Il est toujours étonnant de constater comment des élus de la République Française sont « innovants » lorsqu’il s’agit d’utiliser les finances publiques basées principalement sur l’impôt pour recommander le développement de projets inutiles
Monsieur Emmanuelli nous en donne une parfaite illustration en ce qui concerne sa vision du financement possible d’une LGV. « Il y a des contraintes financières, certes, mais rien n’interdit d’être innovant. Pourquoi ne pas attirer des fonds souverains, de Chine, du Qatar ou de Singapour ? Ils pourraient être intéressés par des investissements de long terme rentables » affirme-t-il dans le journal Sud-Ouest du 15 juillet dernier.
Plusieurs remarques sont à faire concernant de pareilles déclarations.
Nous savons que depuis le 3 janvier 1973, l’article 25 de la loi portant sur la réforme des statuts de la Banque de France lui interdit de faire crédit à l’État, condamnant la France à se tourner vers des banques privées et à payer des intérêts. C’est la raison pour laquelle tout investissement important de l’état français nécessitant un emprunt lui impose de recourir à des prêts auprès de banques privées et cela est maintenant le cas pour toute collectivité territoriale, commune comprise. La France, partie intégrante de la Communauté européenne, c’est vers des banques privées européennes qu’elle s’adresse pour recourir à un emprunt.
Quand donc Monsieur Emmanuelli mentionne spécifiquement des fonds non européens tout en ayant reconnu dans son intervention que la LGV Bordeaux Espagne fait partie des projets du réseau européen de transport, c’est qu’il sait certainement que les financements européens actuels ne peuvent accepter un tel investissement, sinon il appuierait certainement les affirmations de Monsieur Rousset qui, affirmait, il y a quelques semaines que des investissements européens seraient disponibles pour ce projet.
Par ailleurs n’omettons pas que les financements européens ne peuvent couvrir la totalité des investissements réalisés dans un cadre national : c’est d’ailleurs ainsi que l’Europe n’a financé que 50% du budget des études faites par RFF dans le cadre de ce projet.

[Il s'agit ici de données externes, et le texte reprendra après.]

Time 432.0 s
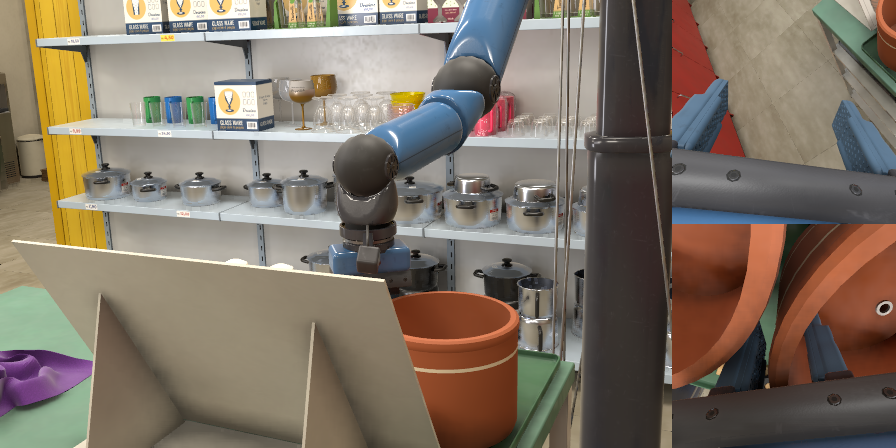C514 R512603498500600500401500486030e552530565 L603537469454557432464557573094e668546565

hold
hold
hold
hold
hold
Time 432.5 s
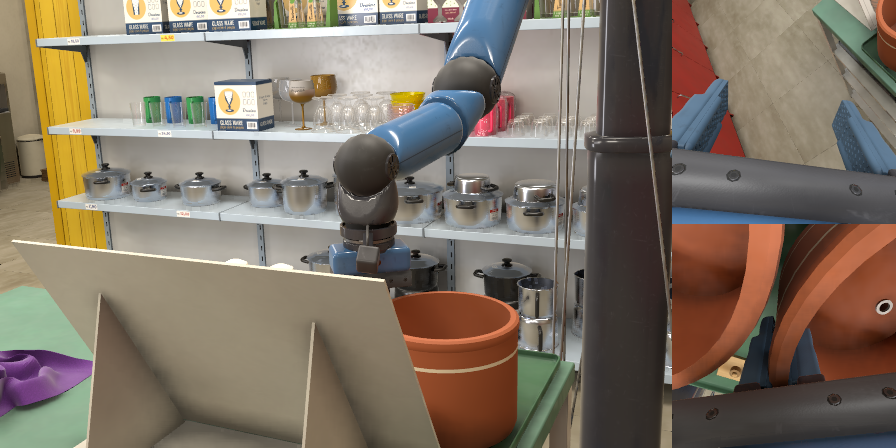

Au titre d’une seconde remarque il est intéressant de constater que Monsieur Emmanuelli est catégorique sur la possibilité de lever des fonds souverains étrangers. Etre aussi catégorique c’est être habitué à de tels mécanismes et quand il s’agit d’une personnalité politique de l’envergure de Monsieur Emmanuelli c’est constater que la défense des biens nationaux que demandera en échange tout fonds de pension étranger n’est pas au centre de ses soucis. Il ne partage pas l’avis de Monsieur Bianco qui dans son rapport d’avril 2013 rappelait que « Le système ferroviaire français est le patrimoine de la Nation ».
Comme Monsieur Emmanuelli est, semble-t-il, un des membres importants de la Banque Publique d’Investissement, BPI, et en élargissant d’une manière certes osée la remarque précédente à tous les prêts qui seront consentis par la BPI on peut être soucieux quant à la pérennité nationale des développements qui seront adossés à ces prêts.
Au titre de la troisième remarque il faut noter que Monsieur Emmanuelli affirme dans son interview du même journal qu’un investissement de type LGV est rentable. A ce titre il apporte une contribution remarquable au chapitre de la grande vitesse dont des responsables éminents de SNCF et RFF, mais également Messieurs les rapporteurs Bianco et Auxiette ont reconnu que la grande vitesse avait creusé la dette de RFF et SNCF. Une des raisons pour lesquelles la Commission Mobilité 21 au chapitre ferroviaire a recommandé en priorité la rénovation des voies existantes, est la mauvaise rentabilité de la grande vitesse et a démontré que le retour à un bilan raisonnable du ferroviaire passait par le développement d’un maillage plus important des liaisons régionales et par la création d’une offre inter régionale à une vitesse inférieure à celle d’un TGV.
Mais il faut certainement comprendre que cette prétendue rentabilité est uniquement destinée à convaincre les fonds souverains étrangers à venir prendre de plus en plus pied en France.